Their roots stabilize the soil along waterways, reducing erosion. The trees provide shade for the stream which can help reduce the water temperature.
The stabilization of the vegetation slows down the water so that it can better infiltrate the aquifer. They also help filter pollutants like nitrogen and phosphorus, while providing habitat for birds and terrestrial animals as well as fish and aquatic insects in the water.
People come to Bitterroot from all over for our world class fishing. To help keep the water clean, anglers can access the stream from designated access points to avoid impacts on established vegetation.
You can reduce the risk of transporting aquatic invasive species by using the “clean, drain, dry” method for all boats and equipment. As with hikers, pack what you pack and follow the principles of leaving no trace.
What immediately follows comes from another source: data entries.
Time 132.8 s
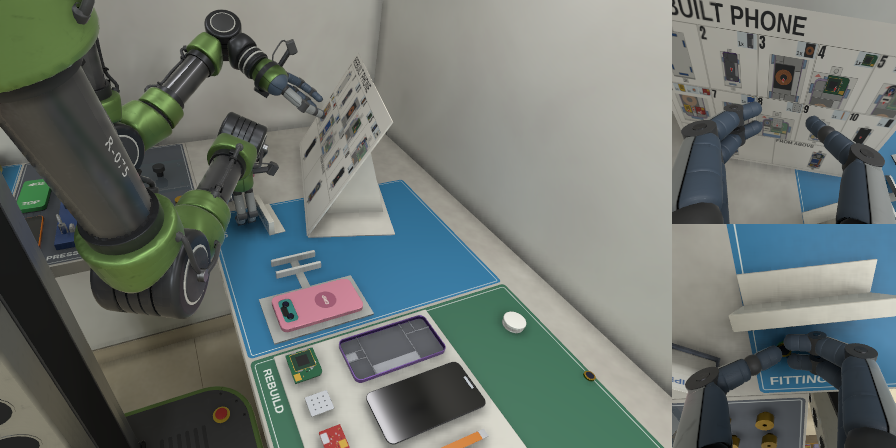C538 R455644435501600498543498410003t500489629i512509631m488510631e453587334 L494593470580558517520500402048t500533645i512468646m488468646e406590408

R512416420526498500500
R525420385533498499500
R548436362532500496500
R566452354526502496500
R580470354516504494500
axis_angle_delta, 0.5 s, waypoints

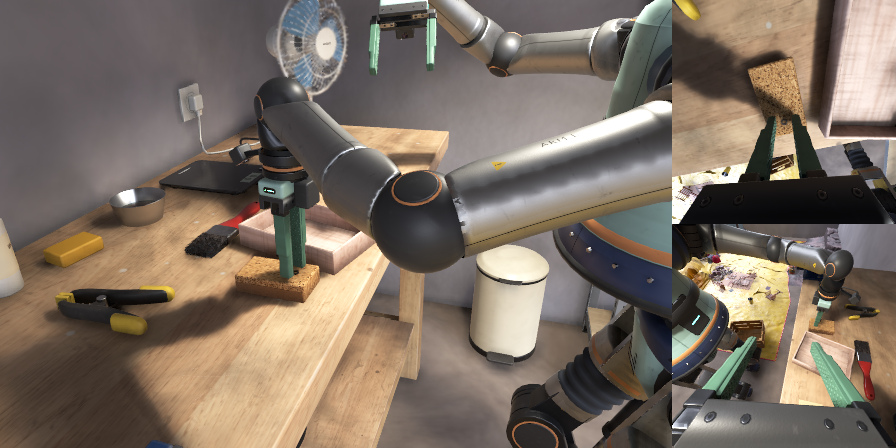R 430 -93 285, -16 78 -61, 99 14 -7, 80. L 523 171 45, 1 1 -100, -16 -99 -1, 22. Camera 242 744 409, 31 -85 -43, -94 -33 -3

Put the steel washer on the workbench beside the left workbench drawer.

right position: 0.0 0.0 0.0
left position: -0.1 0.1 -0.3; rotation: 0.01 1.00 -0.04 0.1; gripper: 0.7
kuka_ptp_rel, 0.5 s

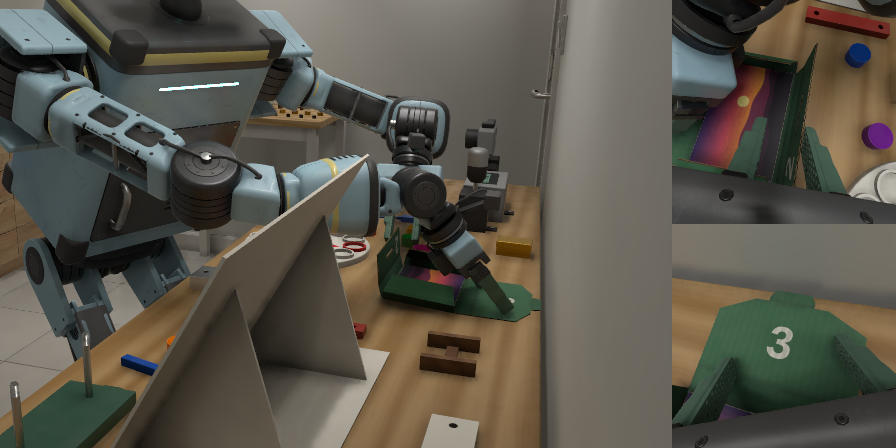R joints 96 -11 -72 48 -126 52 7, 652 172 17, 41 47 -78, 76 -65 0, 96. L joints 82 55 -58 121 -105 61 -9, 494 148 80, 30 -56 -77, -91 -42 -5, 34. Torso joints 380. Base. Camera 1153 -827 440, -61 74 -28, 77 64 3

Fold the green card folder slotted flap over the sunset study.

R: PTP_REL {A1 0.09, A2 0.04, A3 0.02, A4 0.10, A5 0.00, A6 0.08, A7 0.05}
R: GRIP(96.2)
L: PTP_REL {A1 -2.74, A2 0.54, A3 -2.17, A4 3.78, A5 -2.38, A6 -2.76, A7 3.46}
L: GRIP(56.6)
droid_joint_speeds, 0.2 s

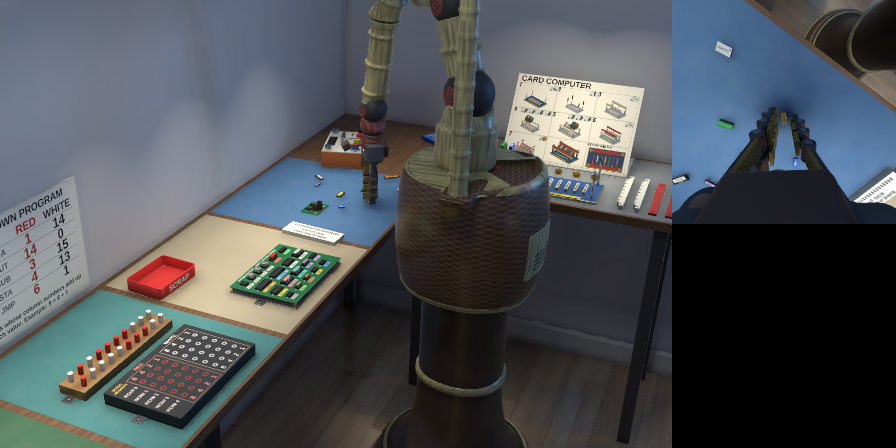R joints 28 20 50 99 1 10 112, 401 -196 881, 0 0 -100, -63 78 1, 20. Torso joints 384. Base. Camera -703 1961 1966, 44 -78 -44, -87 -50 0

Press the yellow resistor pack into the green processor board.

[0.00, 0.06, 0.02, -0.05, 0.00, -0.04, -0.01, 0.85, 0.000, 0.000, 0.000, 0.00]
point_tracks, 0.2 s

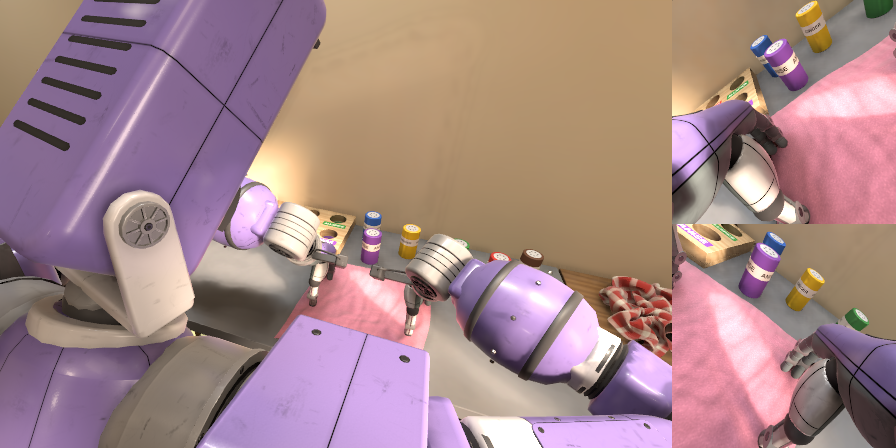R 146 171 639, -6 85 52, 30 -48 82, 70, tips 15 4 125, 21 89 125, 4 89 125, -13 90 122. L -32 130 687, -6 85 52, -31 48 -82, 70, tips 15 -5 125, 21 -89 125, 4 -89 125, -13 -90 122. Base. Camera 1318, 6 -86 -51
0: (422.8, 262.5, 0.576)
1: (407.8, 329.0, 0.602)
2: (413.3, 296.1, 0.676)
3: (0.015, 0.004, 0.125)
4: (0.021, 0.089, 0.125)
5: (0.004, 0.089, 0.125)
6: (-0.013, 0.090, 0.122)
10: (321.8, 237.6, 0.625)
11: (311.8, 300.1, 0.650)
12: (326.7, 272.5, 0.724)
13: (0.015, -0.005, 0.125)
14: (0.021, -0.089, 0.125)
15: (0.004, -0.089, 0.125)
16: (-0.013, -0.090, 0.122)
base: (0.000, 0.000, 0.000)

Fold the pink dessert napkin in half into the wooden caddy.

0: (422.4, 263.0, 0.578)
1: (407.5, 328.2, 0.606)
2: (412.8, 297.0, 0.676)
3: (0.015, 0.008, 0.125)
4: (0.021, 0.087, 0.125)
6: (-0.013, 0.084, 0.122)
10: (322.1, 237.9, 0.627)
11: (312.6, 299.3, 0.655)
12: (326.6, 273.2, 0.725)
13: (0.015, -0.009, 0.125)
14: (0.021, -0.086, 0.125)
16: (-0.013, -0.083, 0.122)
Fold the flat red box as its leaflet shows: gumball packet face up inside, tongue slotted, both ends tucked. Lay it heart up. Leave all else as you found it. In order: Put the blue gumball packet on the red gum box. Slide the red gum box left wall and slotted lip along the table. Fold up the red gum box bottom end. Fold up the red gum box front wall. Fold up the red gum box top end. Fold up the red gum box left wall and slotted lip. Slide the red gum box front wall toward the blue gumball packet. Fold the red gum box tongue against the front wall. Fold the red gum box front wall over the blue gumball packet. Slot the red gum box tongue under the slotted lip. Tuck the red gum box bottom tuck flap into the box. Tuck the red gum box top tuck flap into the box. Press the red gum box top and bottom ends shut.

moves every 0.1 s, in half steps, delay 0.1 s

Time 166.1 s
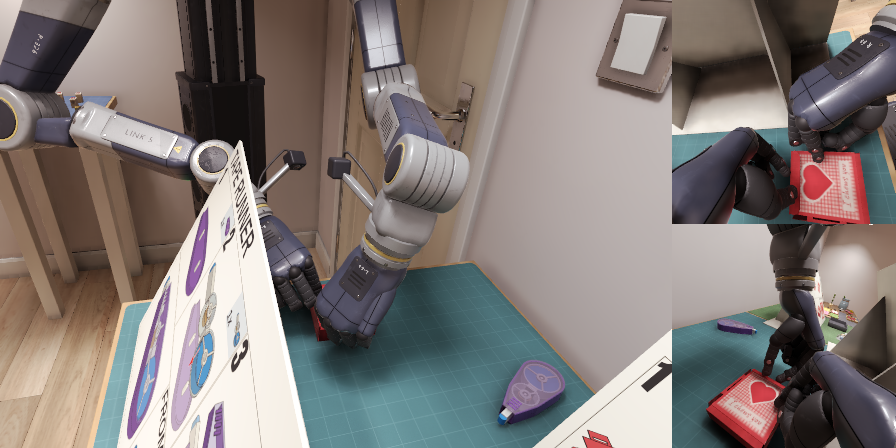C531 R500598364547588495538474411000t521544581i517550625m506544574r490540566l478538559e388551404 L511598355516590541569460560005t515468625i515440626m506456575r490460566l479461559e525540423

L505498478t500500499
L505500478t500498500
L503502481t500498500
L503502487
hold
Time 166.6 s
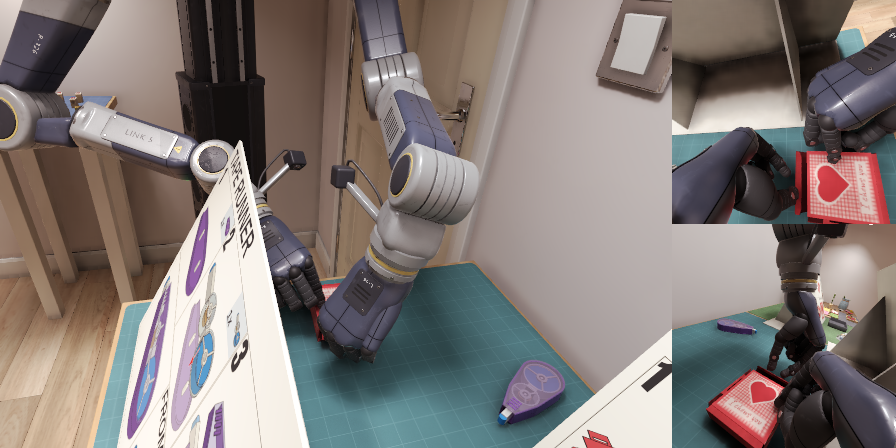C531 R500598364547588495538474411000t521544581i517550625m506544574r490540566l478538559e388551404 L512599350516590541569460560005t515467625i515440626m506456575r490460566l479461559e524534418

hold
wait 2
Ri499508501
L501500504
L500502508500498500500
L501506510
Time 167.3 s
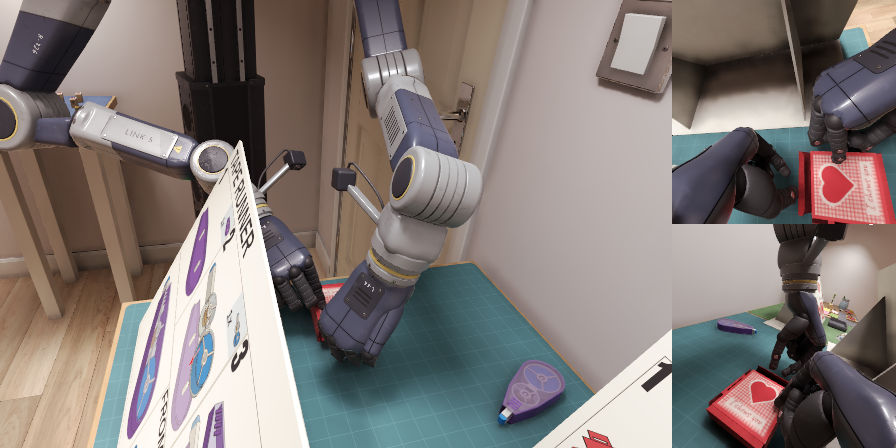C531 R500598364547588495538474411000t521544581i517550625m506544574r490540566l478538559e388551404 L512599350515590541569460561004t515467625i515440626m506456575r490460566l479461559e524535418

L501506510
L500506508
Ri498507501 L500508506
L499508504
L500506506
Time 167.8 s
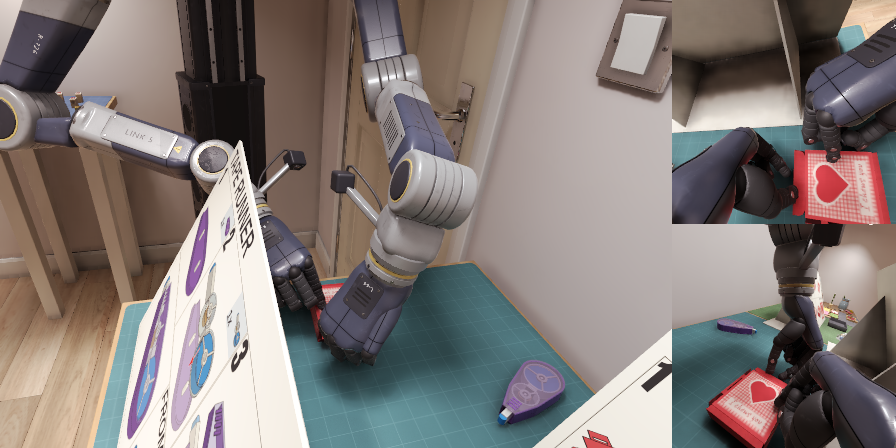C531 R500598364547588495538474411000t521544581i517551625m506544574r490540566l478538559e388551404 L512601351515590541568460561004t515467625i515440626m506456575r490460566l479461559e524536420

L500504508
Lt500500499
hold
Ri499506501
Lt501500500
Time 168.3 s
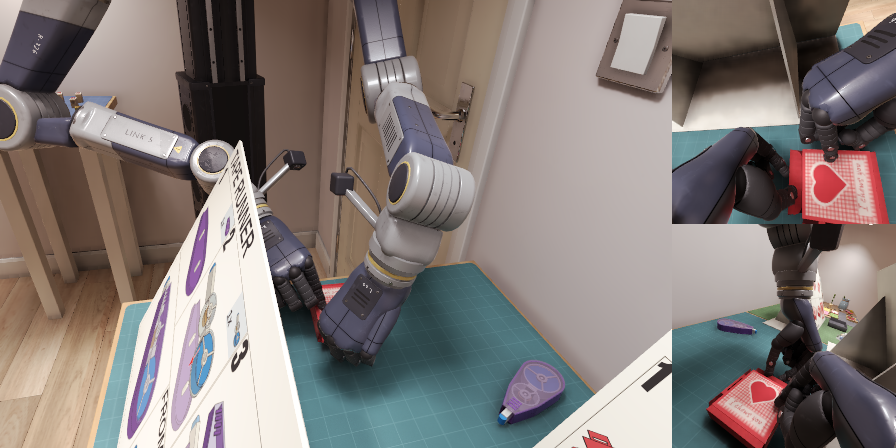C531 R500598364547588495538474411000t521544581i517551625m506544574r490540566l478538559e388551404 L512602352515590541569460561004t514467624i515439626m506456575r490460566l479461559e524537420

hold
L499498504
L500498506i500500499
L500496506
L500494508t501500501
The Bitter Root Water Forum is also here to help. We work in partnership with landowners to find solutions that meet their needs and at the same time benefit water resources. Along Burnt Fork, we work with Jay Meyer on his family ranch.
They had problems with erosion along the creek and the North Burnt Fork is suffering from too much sediment, so we worked together to find a way to make things better for everyone. To encourage the growth of stabilizer vegetation, we have added fences along the creek that will help protect plants from wildlife and livestock. An offsite watering system and hardened stream crossings were installed to help make their rotational grazing operation even more efficient and reduce erosion along the riverbanks.